While most alcohol is handled by the liver, a small amount leaves the body unchanged through sweat, urine and breathing.

Get up, do some light stretching and walking, and drink plenty of water to encourage urination, Brick said.

“Before you go to sleep and when you wake up, drink as much water as you comfortably can handle,” he said. You can also take a multivitamin “before you hit the shower in the morning (to) replenish lost vitamins, minerals and other nutrients.”

If you would rather have something warm and soothing, Brick suggested broth or other homemade soups.

“These will also help to replace lost salts, including potassium and other substances,” he said, “but will not make you sober up faster or improve impairment due to intoxication or hangover.”

Store shelves are packed with so-called hangover cures.

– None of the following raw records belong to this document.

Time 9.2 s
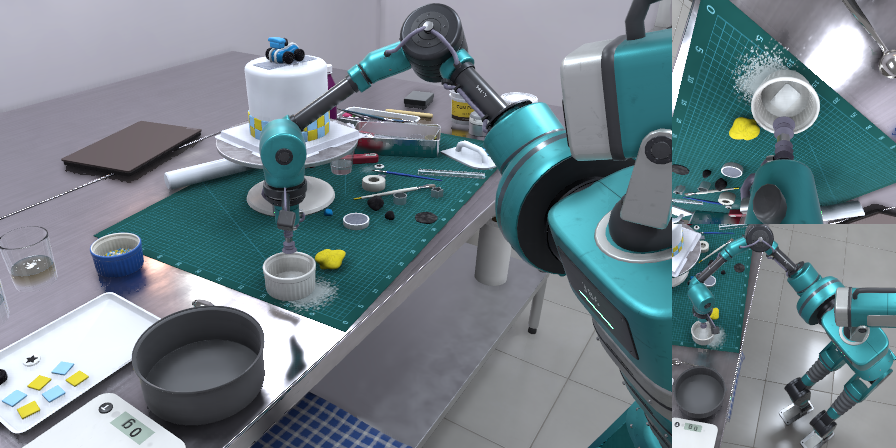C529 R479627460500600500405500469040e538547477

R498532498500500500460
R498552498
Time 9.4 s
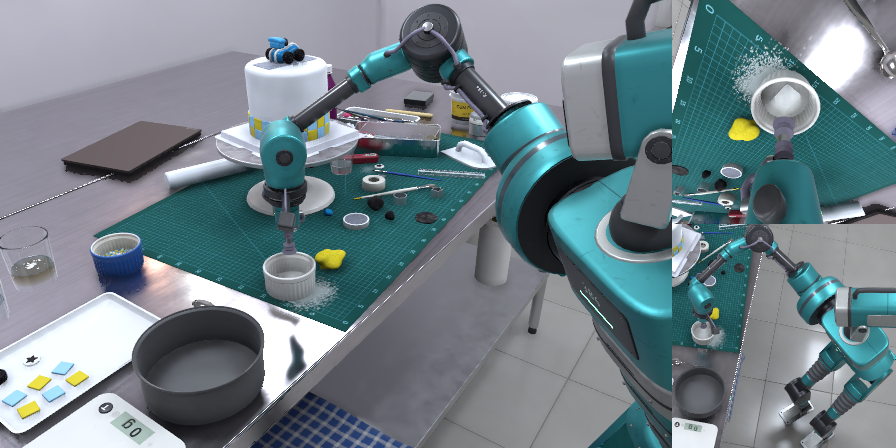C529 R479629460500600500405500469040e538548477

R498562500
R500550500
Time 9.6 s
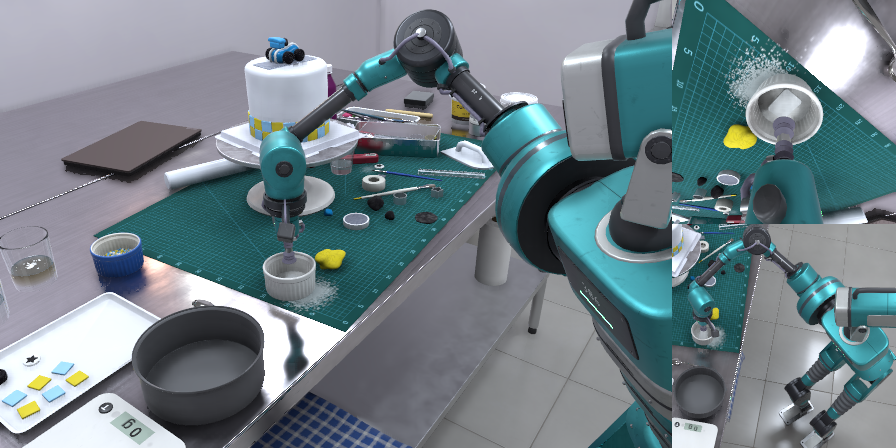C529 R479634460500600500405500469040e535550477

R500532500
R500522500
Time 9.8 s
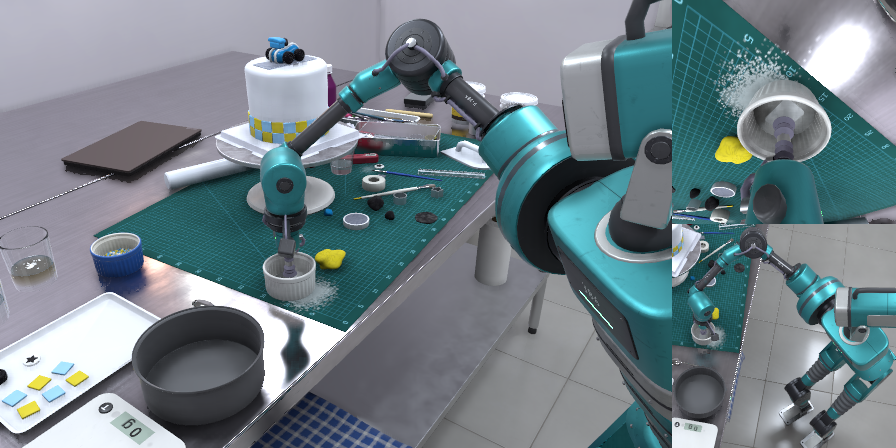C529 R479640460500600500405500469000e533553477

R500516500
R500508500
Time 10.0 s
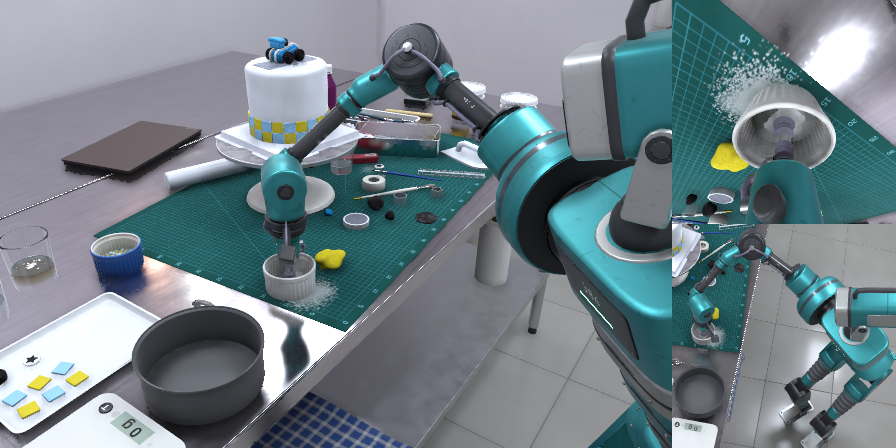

Unfortunately, there’s no proof they work. In 2020, researchers published what they called the “world’s largest randomised double-blind placebo-controlled” trial of supplements containing vitamins, minerals, plant extracts and antioxidants and found no real improvement in hangover symptoms.

Even if one solution works, it likely won’t fix all your symptoms, experts say.

“The effects of alcohol and alcoholic beverages are so complicated, so complex,” Swift said, “that any solution might address one or two of the symptoms but won’t address them all.”

What does work for a hangover? Time. It will take time for your body to release all the toxins causing your misery, experts say. And the only way to prevent a hangover is to abstain.